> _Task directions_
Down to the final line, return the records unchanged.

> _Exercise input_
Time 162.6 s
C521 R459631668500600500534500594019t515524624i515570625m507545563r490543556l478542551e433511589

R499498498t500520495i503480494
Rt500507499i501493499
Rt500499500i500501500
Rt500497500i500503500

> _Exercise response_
Time 162.6 s
C521 R459631668500600500534500594019t515524624i515570625m507545563r490543556l478542551e433511589

R499498498t500520495i503480494
Rt500507499i501493499
Rt500499500i500501500
Rt500497500i500503500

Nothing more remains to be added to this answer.